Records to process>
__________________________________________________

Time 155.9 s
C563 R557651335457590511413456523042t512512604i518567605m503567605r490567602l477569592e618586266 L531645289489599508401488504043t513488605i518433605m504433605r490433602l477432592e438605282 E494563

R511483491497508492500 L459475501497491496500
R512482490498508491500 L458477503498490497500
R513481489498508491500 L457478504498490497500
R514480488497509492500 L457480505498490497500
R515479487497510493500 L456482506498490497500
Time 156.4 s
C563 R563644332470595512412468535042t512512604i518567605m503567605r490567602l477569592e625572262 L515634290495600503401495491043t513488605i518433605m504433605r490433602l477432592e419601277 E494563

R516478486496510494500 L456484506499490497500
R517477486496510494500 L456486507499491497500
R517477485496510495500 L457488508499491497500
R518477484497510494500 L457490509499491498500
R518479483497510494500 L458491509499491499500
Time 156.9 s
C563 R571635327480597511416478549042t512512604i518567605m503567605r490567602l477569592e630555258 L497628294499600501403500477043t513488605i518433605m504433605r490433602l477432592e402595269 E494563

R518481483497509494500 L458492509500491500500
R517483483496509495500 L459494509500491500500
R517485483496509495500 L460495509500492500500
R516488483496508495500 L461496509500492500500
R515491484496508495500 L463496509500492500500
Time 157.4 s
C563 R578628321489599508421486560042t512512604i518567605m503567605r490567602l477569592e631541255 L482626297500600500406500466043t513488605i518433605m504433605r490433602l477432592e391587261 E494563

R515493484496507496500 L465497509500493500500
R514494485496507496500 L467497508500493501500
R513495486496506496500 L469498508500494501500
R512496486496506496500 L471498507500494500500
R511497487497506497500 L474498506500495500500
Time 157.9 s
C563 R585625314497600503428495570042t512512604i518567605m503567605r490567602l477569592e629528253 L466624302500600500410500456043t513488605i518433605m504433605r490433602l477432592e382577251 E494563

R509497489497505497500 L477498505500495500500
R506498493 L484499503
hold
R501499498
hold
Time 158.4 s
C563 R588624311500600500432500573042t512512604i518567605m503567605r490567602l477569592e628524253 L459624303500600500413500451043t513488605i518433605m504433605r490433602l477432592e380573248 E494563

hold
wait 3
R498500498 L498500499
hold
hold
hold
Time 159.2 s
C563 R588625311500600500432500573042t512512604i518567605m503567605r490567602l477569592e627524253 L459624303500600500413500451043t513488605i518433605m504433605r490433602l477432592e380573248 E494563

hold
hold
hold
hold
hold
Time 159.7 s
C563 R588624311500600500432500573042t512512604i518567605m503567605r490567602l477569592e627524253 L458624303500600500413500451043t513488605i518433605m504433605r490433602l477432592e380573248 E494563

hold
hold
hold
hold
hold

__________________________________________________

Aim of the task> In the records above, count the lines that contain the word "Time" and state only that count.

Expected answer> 8